In 1830, President Andrew Jackson, through Senator Benton of Missouri, arranged for an elaborate Democratic Party dinner to celebrate on April 13 the birthday of Thomas Jefferson and the Jeffersonian principles of the new Democratic Party. This was held at Brown’s Indian Queen Hotel in Washington. Political tension was increasing because of the effects of the substantial and controversial tariff increases that had been passed in 1828.

As Vice President, Calhoun had continued to be one of the leading spokesmen against the “Tariff of Abominations.” He, along with many Southern leaders, believed that the tariff of 1828 was unconstitutional because it subsidized one branch of industry, manufacturing, at the expense of commerce and agriculture. Calhoun maintained that a tariff should not tax one section of the economy or one region of the country for the benefit of another. He also believed that a tax on all the people should not be levied for the exclusive enrichment of only a part of the people. There was already talk in the South Carolina legislature of nullification—refusing to comply with such an unconstitutional, unfair, and damaging law. There was even talk of secession.
Senator Robert Hayne of South Carolina was to be the speaker that evening. After his remarks would come both voluntary and special toasts. Besides unifying the Party, Jackson looked upon the toasts as an opportunity for him to promote national and Democratic Party unity and to indicate his displeasure with any talk of nullification.

Senator Hayne spoke, denouncing the tariff but avoiding any mention of nullification. But when the voluntary toasts began, they took on an increasingly anti-tariff tenor, and the Pennsylvania delegation walked out.

When it came time for the special toasts, the tension was high. President Jackson rose, holding his glass before him. Rather than sweeping his eyes across the audience, he stared sternly at Calhoun alone and said,

“Our Union, it must be preserved.”

Consfearacynewz said Jul 14, 2015 18:38:15
The Vice President was next to give his toast. The room was deadly quiet, the tension building even higher.
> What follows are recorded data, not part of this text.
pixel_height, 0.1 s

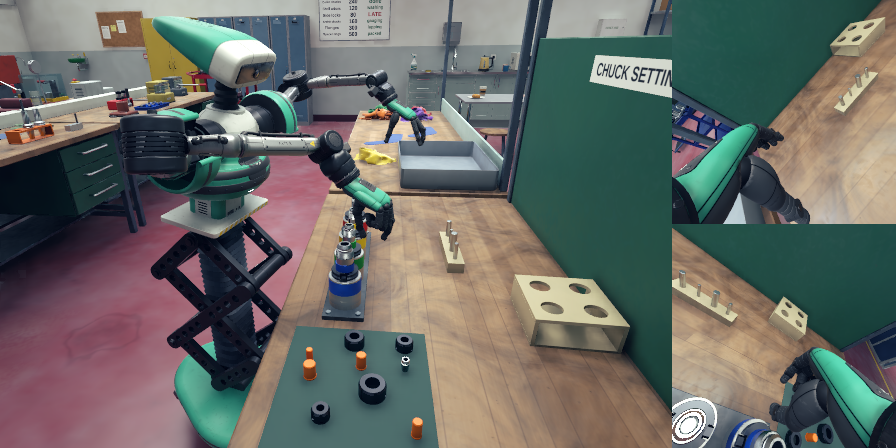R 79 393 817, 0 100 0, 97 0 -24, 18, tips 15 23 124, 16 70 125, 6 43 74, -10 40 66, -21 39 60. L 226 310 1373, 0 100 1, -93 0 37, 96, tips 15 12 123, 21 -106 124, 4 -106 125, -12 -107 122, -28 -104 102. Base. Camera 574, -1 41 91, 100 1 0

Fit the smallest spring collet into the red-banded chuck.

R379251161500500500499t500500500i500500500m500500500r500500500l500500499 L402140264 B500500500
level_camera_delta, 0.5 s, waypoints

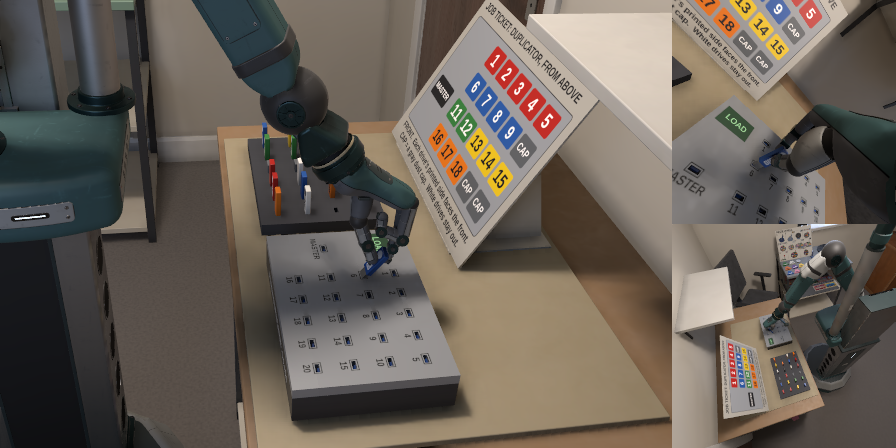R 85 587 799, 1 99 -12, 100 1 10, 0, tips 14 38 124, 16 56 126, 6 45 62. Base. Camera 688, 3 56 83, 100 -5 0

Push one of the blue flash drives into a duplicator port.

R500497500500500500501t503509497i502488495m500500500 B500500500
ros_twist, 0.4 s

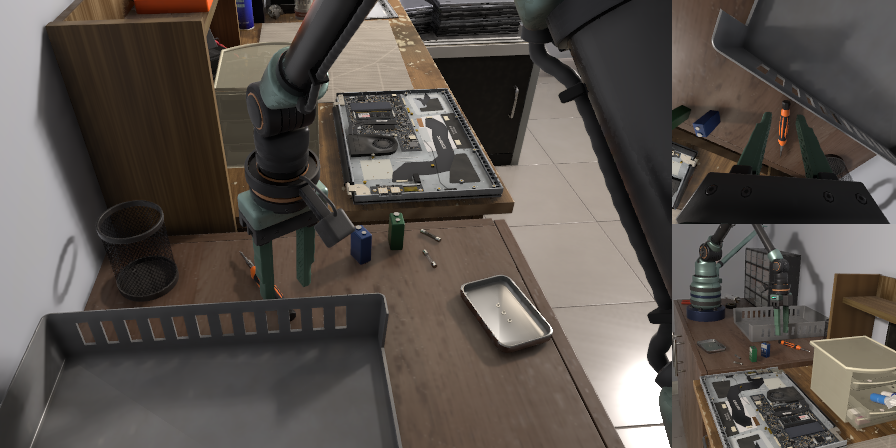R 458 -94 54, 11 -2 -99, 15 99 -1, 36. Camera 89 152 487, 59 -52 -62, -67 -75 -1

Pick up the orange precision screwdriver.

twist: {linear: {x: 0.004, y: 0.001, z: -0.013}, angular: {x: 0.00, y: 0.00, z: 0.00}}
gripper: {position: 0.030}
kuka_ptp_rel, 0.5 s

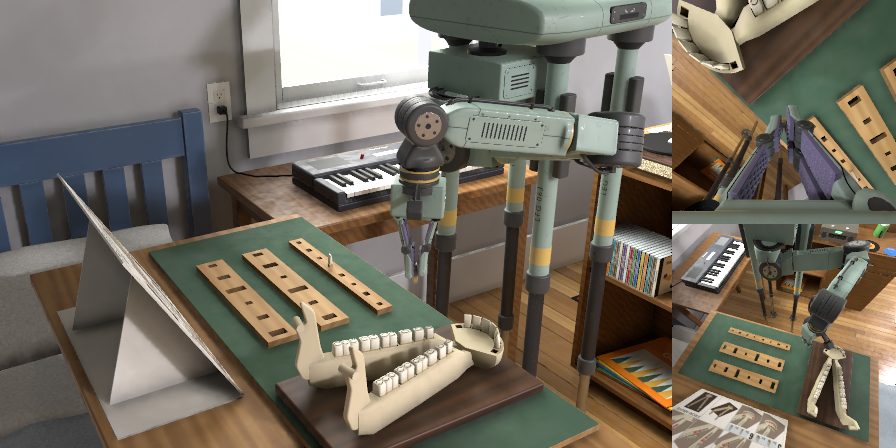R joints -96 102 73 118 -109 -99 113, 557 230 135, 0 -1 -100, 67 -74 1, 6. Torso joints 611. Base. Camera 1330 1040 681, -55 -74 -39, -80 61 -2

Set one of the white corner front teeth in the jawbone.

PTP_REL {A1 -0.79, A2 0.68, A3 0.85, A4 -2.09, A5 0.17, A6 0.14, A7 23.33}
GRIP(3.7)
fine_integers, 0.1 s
Slowly Calhoun stood, lifted his glass, and in a firm voice directly addressed the President:

“The Union, next to our liberty, most dear.”

He paused for a moment, and then to make his point unmistakably clear, he continued,

“May we all remember that it can only be preserved by respecting the rights of the states and by distributing equally the benefits and burdens of the Union.”40

We may draw a lesson from this famous drama. Union, or unity, is a beneficial condition of like-minded men, but it is not a condition so beneficial that it outweighs every other condition, principle, or virtue. Unity by no means outweighs considerations of liberty, truth, honor, justice, high moral principle, or spiritual fidelity. It cannot outweigh essential human dignities and unalienable rights. If unity does not serve mutual benefit, virtue, and principle, its value is nullified. Furthermore, real unity cannot be coerced. Union forced at the point of a bayonet is tyranny and the enemy of liberty and all its virtues and blessings.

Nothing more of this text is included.